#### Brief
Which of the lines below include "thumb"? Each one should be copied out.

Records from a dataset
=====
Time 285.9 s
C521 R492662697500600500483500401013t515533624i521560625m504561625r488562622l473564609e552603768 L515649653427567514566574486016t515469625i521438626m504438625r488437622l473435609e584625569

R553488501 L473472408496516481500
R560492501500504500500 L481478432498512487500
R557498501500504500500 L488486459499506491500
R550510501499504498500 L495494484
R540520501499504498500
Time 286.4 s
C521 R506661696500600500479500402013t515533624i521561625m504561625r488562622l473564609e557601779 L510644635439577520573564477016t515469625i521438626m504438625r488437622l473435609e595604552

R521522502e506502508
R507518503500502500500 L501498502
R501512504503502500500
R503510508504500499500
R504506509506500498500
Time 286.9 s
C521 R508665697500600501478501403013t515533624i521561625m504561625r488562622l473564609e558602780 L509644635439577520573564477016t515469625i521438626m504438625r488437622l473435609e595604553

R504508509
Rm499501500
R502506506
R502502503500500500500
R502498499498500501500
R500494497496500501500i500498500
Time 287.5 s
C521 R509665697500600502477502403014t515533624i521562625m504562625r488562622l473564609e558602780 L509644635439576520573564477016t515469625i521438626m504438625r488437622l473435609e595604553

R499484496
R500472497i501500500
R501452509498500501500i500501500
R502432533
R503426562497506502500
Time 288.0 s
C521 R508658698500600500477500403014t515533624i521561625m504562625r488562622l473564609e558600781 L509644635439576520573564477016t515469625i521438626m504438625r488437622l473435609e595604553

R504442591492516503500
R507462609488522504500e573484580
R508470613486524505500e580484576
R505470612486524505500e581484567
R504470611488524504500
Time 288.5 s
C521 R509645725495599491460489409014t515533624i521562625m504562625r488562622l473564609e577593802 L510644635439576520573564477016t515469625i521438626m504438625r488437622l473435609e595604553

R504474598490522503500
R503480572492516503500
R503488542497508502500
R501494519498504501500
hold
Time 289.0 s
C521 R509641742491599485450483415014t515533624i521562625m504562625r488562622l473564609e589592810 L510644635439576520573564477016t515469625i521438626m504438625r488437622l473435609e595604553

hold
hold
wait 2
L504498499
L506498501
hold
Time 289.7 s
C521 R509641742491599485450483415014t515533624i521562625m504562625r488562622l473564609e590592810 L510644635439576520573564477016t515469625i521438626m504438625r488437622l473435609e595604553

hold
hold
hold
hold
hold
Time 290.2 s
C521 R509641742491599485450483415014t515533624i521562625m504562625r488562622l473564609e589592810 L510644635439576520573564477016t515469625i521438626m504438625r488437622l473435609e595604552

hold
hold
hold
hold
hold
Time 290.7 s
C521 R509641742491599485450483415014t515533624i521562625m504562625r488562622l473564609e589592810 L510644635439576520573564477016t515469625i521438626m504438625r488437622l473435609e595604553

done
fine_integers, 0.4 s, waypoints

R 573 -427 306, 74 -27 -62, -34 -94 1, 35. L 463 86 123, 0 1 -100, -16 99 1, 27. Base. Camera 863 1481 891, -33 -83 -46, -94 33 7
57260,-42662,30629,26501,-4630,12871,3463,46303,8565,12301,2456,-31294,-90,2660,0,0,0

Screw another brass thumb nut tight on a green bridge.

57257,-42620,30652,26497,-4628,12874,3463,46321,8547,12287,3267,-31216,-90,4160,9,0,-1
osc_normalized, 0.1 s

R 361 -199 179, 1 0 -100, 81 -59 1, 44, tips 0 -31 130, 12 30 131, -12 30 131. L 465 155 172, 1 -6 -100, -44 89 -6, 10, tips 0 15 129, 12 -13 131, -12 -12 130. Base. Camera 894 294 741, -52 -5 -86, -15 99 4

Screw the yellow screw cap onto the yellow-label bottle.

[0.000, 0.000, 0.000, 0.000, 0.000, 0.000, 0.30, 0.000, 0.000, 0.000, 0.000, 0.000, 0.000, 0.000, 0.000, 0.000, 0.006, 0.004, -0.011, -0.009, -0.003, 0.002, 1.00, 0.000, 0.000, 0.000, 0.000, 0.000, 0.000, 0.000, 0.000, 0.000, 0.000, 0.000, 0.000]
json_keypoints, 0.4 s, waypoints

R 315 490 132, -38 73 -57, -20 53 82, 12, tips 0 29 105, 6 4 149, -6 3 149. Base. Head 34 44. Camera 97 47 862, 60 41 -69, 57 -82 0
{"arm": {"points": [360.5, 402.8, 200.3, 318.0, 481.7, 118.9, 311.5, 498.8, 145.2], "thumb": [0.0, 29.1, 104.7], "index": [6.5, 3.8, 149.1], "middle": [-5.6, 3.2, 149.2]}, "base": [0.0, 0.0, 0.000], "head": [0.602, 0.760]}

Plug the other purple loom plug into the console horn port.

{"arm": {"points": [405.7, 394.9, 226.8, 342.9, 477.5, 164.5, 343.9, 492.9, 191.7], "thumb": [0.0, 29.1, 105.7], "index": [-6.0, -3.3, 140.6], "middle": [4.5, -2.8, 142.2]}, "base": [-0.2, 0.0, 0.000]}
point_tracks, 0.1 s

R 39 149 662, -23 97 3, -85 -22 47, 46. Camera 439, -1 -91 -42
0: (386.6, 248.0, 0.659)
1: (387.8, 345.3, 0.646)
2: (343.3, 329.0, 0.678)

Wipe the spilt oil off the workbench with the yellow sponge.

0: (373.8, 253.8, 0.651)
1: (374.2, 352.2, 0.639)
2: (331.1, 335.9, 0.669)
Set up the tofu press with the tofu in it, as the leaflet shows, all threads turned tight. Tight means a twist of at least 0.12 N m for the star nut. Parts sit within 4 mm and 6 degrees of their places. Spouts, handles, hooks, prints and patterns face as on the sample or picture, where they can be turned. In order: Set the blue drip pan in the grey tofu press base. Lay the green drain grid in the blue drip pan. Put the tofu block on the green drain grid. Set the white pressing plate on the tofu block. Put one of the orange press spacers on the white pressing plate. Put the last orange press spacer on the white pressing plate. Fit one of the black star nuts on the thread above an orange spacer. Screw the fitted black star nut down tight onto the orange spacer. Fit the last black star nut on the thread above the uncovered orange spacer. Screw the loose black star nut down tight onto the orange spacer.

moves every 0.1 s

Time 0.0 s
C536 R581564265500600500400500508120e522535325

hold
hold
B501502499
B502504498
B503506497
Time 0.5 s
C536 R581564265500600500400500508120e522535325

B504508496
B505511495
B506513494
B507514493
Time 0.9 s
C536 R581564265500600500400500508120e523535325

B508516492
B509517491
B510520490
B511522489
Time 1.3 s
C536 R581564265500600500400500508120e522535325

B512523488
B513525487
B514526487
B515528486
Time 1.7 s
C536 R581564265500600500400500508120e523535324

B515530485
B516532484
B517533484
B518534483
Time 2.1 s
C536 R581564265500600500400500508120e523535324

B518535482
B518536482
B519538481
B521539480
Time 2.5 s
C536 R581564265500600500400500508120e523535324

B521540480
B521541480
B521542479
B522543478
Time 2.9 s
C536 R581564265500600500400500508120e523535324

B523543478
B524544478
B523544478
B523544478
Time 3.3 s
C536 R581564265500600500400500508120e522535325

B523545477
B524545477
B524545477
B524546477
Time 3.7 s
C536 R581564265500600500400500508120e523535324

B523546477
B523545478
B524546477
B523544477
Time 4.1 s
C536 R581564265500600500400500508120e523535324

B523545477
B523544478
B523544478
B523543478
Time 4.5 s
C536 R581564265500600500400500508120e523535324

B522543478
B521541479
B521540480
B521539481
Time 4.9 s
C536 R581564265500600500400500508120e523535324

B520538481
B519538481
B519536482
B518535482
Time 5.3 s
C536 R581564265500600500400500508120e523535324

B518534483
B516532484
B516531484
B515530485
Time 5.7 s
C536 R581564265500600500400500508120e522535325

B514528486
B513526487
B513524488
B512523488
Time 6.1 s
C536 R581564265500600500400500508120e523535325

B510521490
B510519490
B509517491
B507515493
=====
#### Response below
Screw another brass thumb nut tight on a green bridge.
{"arm": {"points": [360.5, 402.8, 200.3, 318.0, 481.7, 118.9, 311.5, 498.8, 145.2], "thumb": [0.0, 29.1, 104.7], "index": [6.5, 3.8, 149.1], "middle": [-5.6, 3.2, 149.2]}, "base": [0.0, 0.0, 0.000], "head": [0.602, 0.760]}
{"arm": {"points": [405.7, 394.9, 226.8, 342.9, 477.5, 164.5, 343.9, 492.9, 191.7], "thumb": [0.0, 29.1, 105.7], "index": [-6.0, -3.3, 140.6], "middle": [4.5, -2.8, 142.2]}, "base": [-0.2, 0.0, 0.000]}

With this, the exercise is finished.